Can't you just skip that one (-ENOSPC)? It would oops on 32way NUMAQ. Why
don't we just fix this properly now, it looks like we might end up just
piling workarounds ontop of kludges. The intel guys were kind enough to
crank out a vector based irq handling patch and it's just what we need to
purge NR_IRQS misuse.

> */
>
> -extern int irq_vector[NR_IRQS];
> -#define IO_APIC_VECTOR(irq) irq_vector[irq]
> +/* The upper limit of irq_vector's size is 16 + sum(num_RTEs_in_IO_APICs).
> + * On 32-way x445s this is already 266 without any I/O expansion boxes.
> + * This should eventually be dynamically allocated.
> + */
> +#define NR_IRQ_VECTORS (4 * NR_IRQS)
> +extern u8 irq_vector[NR_IRQ_VECTORS];
> +#define IO_APIC_VECTOR(irq) (int)(irq_vector[irq])

This just makes the relationship between NR_IRQS and NR_IRQ_VECTORS even
more confusing. If you have one IDT, NR_IRQ_VECTORS is ~190

Zwane
--
function.linuxpower.ca

2003-05-24 21:00:55

by Zwane Mwaikambo

[permalink] [raw]
Subject: Re: [PATCH][2.5] provisional 32-way x445 patches

On Sat, 24 May 2003, Zwane Mwaikambo wrote:

> Can't you just skip that one (-ENOSPC)? It would oops on 32way NUMAQ. Why

crackpipe alert!! i didn't notice your s/int/u8/ change, regardless how
are you handling irqs > 256? The code in 2.5.68 simply overwrites previous
vector entries in your IDT when it runs out.

Zwane
--
function.linuxpower.ca

2003-06-03 01:22:59

by James Cleverdon

[permalink] [raw]
Subject: Re: [PATCH][2.5] provisional 32-way x445 patches

On Saturday 24 May 2003 02:03 pm, Zwane Mwaikambo wrote:
> On Sat, 24 May 2003, Zwane Mwaikambo wrote:
> > Can't you just skip that one (-ENOSPC)? It would oops on 32way NUMAQ. Why
>
> crackpipe alert!! i didn't notice your s/int/u8/ change, regardless how
> are you handling irqs > 256? The code in 2.5.68 simply overwrites previous
> vector entries in your IDT when it runs out.
>
> Zwane

Back from holiday.

This kludge doesn't change any IDT behavior, so it is vulnerable to vector
exhaustion too. It just deals with large systems that have large I/O APICs.
Since we are indexing irq_vectors by the sum of all available I/O APIC RTEs
and not checking for overflow, we can get into trouble.

Some numbers:

* A 32-way x445 is made up of four 8-way chassis hooked together by
scalability cables.

* Each Summit chassis has 2 I/O APICs with 50 RTEs per. The BIOS guys are
trying to help out by using some hardware to only use one I/O APIC for all
but the boot chassis.

* Each RXE100 PCI expansion box contains one or two I/O APICs with 50 RTEs
each.

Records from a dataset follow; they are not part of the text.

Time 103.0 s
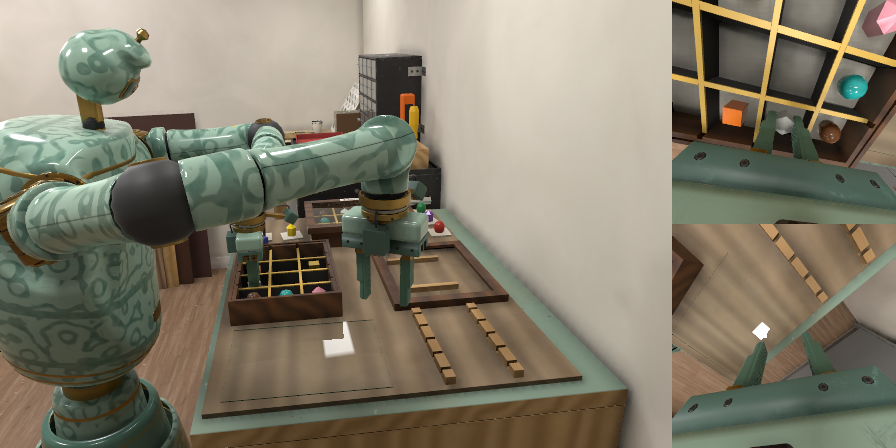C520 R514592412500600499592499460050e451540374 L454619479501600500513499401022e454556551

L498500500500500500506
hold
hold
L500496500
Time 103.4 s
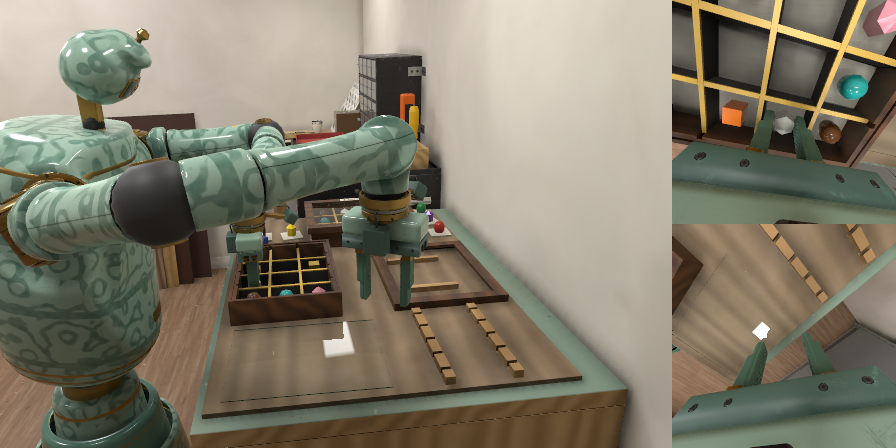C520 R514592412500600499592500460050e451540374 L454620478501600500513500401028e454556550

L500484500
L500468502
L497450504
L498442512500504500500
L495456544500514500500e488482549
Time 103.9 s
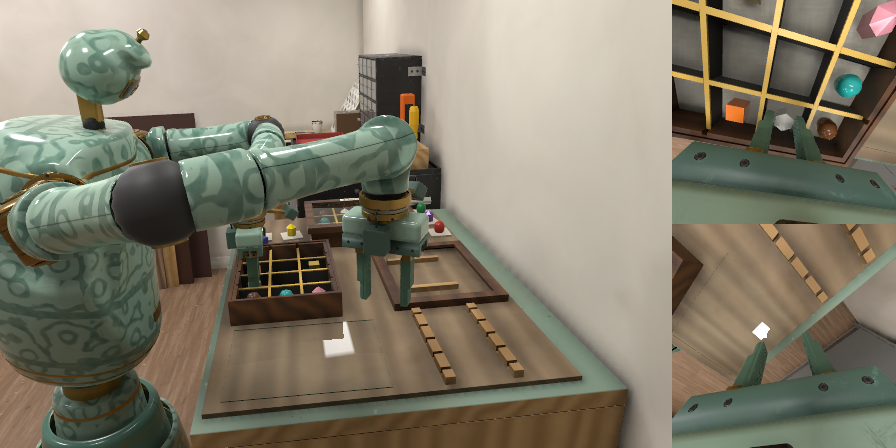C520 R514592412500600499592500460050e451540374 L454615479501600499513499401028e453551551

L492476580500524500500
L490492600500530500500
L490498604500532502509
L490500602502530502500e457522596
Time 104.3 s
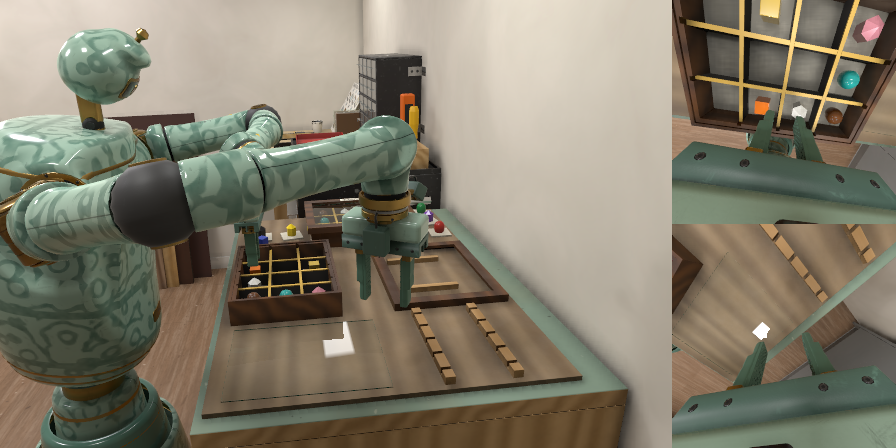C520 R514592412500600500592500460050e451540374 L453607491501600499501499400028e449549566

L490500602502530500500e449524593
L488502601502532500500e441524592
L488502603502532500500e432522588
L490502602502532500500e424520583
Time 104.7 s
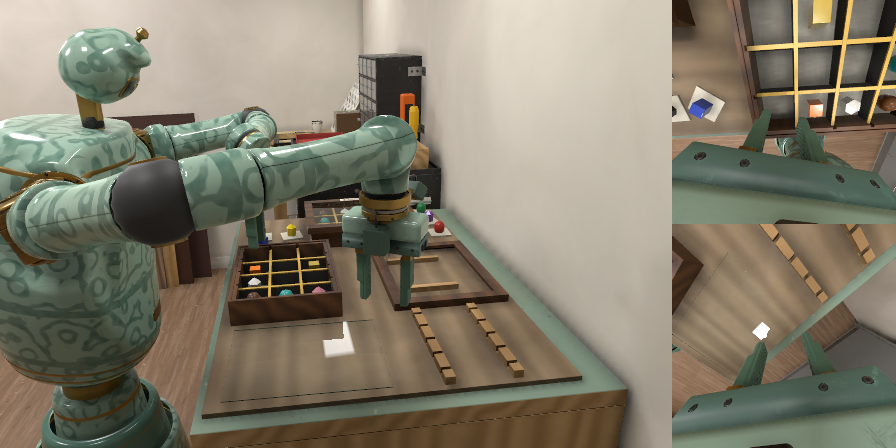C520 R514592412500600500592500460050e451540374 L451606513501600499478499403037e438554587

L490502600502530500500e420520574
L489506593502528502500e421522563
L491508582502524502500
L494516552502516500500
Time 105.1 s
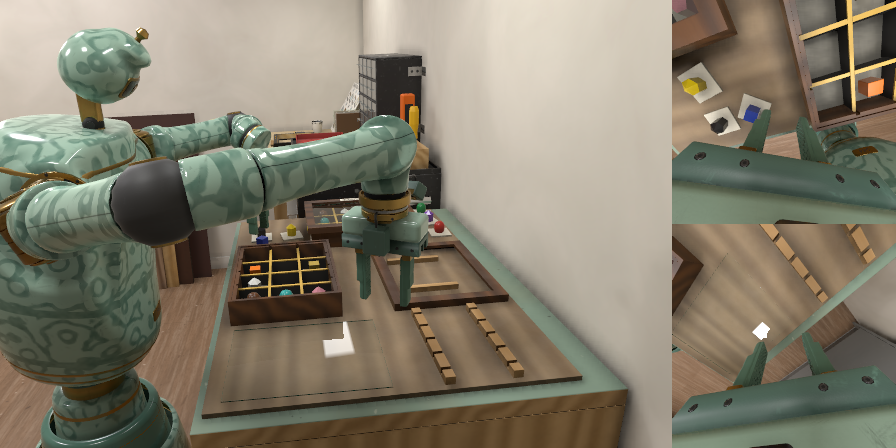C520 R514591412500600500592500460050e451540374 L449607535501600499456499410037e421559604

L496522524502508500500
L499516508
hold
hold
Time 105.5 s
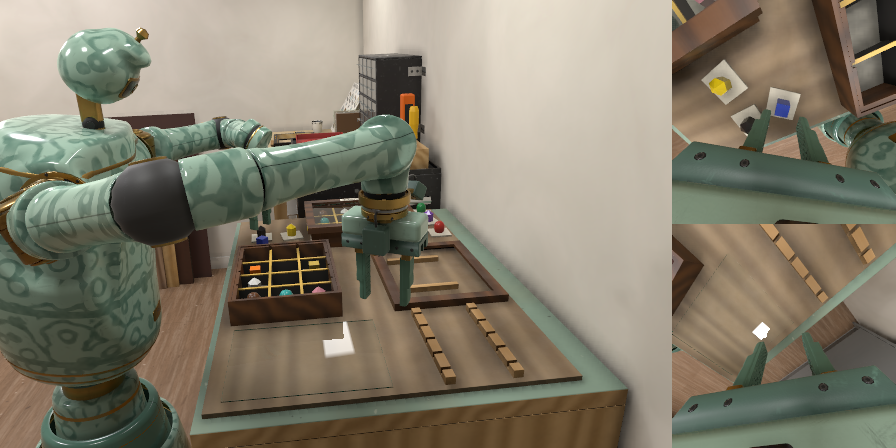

Every chassis can have one RXE100.

Even without PCI expansion boxes, 5 * 50 == 250 which is > 224. The kernel
overflows irq_vectors and dies.

Since the value stuffed into irq_vectors is 0x31 to 0xF8, it easily fits into
a byte. As a quick kludge, I changed the type of irq_vectors and quadrupled
the number. With 896 elements in the array, the system survived and ran.

For a real fix, irq_vectors should be dynamically allocated. But then, I
should port the dynamic MAX_MP_BUSSES patch from 2.4 to 2.5 anyway....

--
James Cleverdon
IBM xSeries Linux Solutions
{jamesclv(Unix, preferred), cleverdj(Notes)} at us dot ibm dot com

2003-06-03 02:41:20

by Zwane Mwaikambo

[permalink] [raw]
Subject: Re: [PATCH][2.5] provisional 32-way x445 patches

On Mon, 2 Jun 2003, James Cleverdon wrote:

> Back from holiday.
>
> This kludge doesn't change any IDT behavior, so it is vulnerable to vector
> exhaustion too. It just deals with large systems that have large I/O APICs.
> Since we are indexing irq_vectors by the sum of all available I/O APIC RTEs
> and not checking for overflow, we can get into trouble.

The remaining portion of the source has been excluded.